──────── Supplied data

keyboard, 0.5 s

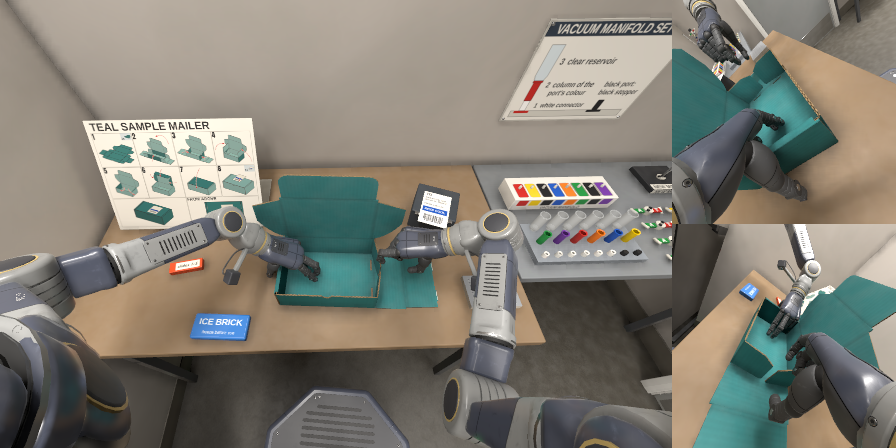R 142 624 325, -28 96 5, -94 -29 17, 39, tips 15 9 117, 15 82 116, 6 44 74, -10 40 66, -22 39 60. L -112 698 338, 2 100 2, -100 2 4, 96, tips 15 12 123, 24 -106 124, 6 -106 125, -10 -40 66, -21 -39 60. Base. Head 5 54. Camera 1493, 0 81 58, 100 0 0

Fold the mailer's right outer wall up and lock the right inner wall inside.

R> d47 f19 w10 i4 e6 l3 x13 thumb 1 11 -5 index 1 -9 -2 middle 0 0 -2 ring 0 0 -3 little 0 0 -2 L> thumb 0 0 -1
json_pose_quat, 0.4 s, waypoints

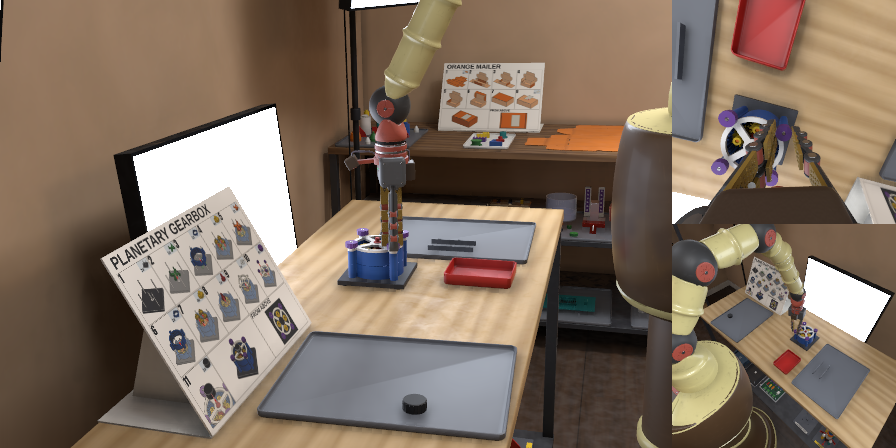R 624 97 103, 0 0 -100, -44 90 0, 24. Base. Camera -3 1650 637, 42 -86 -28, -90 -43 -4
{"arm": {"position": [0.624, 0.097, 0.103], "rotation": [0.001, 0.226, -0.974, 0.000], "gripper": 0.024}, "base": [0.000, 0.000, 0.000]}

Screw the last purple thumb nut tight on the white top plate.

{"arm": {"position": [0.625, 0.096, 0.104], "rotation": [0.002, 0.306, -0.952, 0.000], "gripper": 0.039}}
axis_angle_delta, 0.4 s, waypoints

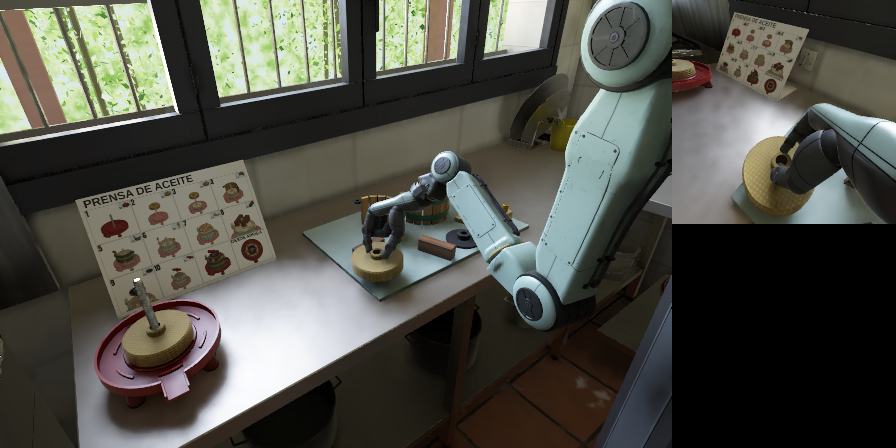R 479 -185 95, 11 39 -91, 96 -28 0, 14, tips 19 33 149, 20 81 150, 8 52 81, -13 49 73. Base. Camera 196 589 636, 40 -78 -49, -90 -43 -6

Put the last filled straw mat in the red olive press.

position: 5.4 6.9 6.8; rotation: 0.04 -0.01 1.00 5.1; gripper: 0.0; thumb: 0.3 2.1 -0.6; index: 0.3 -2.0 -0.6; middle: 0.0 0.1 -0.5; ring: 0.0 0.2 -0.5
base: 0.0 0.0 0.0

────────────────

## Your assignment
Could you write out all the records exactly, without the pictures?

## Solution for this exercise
keyboard, 0.5 s

R 142 624 325, -28 96 5, -94 -29 17, 39, tips 15 9 117, 15 82 116, 6 44 74, -10 40 66, -22 39 60. L -112 698 338, 2 100 2, -100 2 4, 96, tips 15 12 123, 24 -106 124, 6 -106 125, -10 -40 66, -21 -39 60. Base. Head 5 54. Camera 1493, 0 81 58, 100 0 0

Fold the mailer's right outer wall up and lock the right inner wall inside.

R> d47 f19 w10 i4 e6 l3 x13 thumb 1 11 -5 index 1 -9 -2 middle 0 0 -2 ring 0 0 -3 little 0 0 -2 L> thumb 0 0 -1
json_pose_quat, 0.4 s, waypoints

R 624 97 103, 0 0 -100, -44 90 0, 24. Base. Camera -3 1650 637, 42 -86 -28, -90 -43 -4
{"arm": {"position": [0.624, 0.097, 0.103], "rotation": [0.001, 0.226, -0.974, 0.000], "gripper": 0.024}, "base": [0.000, 0.000, 0.000]}

Screw the last purple thumb nut tight on the white top plate.

{"arm": {"position": [0.625, 0.096, 0.104], "rotation": [0.002, 0.306, -0.952, 0.000], "gripper": 0.039}}
axis_angle_delta, 0.4 s, waypoints

R 479 -185 95, 11 39 -91, 96 -28 0, 14, tips 19 33 149, 20 81 150, 8 52 81, -13 49 73. Base. Camera 196 589 636, 40 -78 -49, -90 -43 -6

Put the last filled straw mat in the red olive press.

position: 5.4 6.9 6.8; rotation: 0.04 -0.01 1.00 5.1; gripper: 0.0; thumb: 0.3 2.1 -0.6; index: 0.3 -2.0 -0.6; middle: 0.0 0.1 -0.5; ring: 0.0 0.2 -0.5
base: 0.0 0.0 0.0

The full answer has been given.